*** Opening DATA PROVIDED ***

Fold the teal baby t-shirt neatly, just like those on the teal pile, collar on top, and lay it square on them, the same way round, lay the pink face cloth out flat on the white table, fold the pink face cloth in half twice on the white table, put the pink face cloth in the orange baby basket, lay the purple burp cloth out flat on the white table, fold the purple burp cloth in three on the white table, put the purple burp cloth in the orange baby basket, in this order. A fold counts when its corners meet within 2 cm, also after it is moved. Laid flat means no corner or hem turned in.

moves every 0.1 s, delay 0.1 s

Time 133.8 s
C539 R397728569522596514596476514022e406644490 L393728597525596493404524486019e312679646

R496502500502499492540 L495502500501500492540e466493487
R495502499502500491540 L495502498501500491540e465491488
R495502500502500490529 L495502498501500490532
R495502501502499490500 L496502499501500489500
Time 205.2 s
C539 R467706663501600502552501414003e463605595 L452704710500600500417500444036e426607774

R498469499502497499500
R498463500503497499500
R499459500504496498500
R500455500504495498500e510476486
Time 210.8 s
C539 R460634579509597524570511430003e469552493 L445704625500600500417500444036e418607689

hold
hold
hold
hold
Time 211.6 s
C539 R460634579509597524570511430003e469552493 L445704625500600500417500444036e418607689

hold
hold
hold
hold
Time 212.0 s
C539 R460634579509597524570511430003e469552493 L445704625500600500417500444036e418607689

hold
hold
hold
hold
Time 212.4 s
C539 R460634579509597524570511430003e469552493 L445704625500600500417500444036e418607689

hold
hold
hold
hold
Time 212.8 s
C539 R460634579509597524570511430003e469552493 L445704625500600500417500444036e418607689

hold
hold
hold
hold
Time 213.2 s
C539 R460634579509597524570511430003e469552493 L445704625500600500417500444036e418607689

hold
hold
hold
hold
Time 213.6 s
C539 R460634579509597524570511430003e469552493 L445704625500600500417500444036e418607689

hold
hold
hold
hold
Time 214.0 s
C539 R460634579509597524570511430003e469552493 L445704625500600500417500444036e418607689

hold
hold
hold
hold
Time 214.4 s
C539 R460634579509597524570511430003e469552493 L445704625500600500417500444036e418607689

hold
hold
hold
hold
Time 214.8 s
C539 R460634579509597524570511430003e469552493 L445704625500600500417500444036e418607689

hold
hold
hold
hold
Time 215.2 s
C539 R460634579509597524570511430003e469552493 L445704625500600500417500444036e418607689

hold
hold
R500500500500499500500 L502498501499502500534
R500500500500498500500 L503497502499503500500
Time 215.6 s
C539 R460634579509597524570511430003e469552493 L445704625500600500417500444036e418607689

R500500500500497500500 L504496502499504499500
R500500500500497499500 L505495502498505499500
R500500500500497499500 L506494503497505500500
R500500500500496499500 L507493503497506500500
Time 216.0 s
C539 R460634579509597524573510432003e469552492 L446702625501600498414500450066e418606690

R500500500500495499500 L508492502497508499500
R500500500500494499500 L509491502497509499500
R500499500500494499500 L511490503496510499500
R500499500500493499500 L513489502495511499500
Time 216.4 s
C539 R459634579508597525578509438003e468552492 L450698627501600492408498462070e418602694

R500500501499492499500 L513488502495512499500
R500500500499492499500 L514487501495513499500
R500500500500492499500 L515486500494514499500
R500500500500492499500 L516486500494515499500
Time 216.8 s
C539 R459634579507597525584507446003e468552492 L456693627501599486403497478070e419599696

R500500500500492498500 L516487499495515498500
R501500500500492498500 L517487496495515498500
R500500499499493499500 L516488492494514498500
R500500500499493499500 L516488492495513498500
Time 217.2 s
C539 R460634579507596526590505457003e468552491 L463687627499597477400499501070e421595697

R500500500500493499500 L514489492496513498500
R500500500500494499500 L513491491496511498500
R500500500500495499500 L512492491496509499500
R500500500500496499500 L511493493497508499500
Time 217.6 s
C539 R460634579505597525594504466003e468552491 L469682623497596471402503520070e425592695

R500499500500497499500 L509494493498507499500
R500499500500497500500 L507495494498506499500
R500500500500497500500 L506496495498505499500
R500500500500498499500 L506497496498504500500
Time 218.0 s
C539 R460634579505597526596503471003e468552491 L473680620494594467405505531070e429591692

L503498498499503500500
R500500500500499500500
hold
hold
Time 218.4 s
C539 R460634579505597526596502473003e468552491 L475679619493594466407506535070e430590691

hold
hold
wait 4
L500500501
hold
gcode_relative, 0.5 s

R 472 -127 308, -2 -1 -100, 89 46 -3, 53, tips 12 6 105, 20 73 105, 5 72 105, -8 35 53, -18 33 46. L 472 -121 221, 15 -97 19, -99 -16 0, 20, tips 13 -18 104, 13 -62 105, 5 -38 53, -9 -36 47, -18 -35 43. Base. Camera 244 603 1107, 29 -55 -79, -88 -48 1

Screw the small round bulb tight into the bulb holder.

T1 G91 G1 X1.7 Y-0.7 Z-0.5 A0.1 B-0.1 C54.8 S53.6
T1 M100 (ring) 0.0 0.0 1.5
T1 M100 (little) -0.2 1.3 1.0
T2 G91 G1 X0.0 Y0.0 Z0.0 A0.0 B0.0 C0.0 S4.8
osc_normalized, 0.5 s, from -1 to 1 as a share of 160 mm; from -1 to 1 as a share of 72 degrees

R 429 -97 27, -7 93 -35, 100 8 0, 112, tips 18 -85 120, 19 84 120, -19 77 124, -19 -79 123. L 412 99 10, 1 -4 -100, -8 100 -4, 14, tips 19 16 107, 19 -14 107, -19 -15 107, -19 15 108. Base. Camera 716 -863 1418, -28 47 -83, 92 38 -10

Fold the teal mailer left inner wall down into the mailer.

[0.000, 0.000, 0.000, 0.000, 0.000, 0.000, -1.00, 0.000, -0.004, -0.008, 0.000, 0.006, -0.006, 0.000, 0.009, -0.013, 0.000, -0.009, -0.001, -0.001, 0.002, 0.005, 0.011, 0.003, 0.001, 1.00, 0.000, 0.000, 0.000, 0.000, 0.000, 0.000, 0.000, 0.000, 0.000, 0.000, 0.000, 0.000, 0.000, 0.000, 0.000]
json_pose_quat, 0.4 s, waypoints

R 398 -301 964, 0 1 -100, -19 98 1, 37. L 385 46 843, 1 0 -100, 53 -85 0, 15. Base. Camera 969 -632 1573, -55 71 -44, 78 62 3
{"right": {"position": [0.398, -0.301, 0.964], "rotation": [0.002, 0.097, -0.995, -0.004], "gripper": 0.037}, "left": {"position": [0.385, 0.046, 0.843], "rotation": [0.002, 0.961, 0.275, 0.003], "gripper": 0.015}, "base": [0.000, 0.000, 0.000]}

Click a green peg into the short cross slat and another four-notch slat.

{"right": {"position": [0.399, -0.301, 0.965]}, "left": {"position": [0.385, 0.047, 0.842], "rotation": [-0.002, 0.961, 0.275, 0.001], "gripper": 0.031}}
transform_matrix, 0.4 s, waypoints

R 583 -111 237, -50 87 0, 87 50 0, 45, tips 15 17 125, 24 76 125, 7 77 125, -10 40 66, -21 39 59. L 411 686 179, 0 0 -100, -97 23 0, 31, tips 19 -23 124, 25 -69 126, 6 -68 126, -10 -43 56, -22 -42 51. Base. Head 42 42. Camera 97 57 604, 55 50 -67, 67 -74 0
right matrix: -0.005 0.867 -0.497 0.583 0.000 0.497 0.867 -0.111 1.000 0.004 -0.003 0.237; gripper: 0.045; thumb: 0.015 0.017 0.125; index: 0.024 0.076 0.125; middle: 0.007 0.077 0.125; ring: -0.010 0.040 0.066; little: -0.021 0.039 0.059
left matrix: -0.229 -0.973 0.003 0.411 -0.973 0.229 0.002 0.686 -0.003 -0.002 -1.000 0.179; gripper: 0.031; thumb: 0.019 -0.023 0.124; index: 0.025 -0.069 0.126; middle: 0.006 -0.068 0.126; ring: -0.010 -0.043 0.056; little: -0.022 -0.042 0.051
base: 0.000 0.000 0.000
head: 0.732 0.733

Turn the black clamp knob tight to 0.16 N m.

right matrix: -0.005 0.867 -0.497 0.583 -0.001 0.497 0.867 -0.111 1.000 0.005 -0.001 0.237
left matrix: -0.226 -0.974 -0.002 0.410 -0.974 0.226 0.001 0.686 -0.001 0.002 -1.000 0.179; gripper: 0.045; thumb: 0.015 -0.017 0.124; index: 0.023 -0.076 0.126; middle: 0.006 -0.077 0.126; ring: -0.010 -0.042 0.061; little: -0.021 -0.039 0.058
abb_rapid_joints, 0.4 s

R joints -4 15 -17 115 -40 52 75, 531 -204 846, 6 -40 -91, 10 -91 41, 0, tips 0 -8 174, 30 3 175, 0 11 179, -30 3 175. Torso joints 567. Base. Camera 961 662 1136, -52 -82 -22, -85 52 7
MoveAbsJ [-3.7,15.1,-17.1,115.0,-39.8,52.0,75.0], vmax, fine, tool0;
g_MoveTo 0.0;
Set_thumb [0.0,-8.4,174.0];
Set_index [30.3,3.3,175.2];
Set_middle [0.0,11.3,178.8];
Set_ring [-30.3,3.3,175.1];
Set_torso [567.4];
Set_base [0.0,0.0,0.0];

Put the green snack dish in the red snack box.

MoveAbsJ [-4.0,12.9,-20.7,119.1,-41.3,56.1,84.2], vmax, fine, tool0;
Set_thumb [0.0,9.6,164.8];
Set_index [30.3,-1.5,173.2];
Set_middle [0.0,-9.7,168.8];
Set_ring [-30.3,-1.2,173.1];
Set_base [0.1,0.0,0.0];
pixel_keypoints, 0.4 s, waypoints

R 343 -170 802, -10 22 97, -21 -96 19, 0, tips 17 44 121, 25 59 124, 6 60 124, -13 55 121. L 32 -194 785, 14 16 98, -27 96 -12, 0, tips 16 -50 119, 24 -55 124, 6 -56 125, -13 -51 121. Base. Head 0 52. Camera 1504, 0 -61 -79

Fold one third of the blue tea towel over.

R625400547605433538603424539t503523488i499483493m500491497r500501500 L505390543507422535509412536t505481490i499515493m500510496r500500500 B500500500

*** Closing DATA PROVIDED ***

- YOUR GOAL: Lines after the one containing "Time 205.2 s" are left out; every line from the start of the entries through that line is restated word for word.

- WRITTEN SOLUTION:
Fold the teal baby t-shirt neatly, just like those on the teal pile, collar on top, and lay it square on them, the same way round, lay the pink face cloth out flat on the white table, fold the pink face cloth in half twice on the white table, put the pink face cloth in the orange baby basket, lay the purple burp cloth out flat on the white table, fold the purple burp cloth in three on the white table, put the purple burp cloth in the orange baby basket, in this order. A fold counts when its corners meet within 2 cm, also after it is moved. Laid flat means no corner or hem turned in.

moves every 0.1 s, delay 0.1 s

Time 133.8 s
C539 R397728569522596514596476514022e406644490 L393728597525596493404524486019e312679646

R496502500502499492540 L495502500501500492540e466493487
R495502499502500491540 L495502498501500491540e465491488
R495502500502500490529 L495502498501500490532
R495502501502499490500 L496502499501500489500
Time 205.2 s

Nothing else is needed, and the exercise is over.